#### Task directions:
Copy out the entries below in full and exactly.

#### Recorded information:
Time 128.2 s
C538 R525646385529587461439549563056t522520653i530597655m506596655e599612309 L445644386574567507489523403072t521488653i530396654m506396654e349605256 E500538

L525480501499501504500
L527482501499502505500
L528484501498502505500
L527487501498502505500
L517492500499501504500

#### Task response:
Time 128.2 s
C538 R525646385529587461439549563056t522520653i530597655m506596655e599612309 L445644386574567507489523403072t521488653i530396654m506396654e349605256 E500538

L525480501499501504500
L527482501499502505500
L528484501498502505500
L527487501498502505500
L517492500499501504500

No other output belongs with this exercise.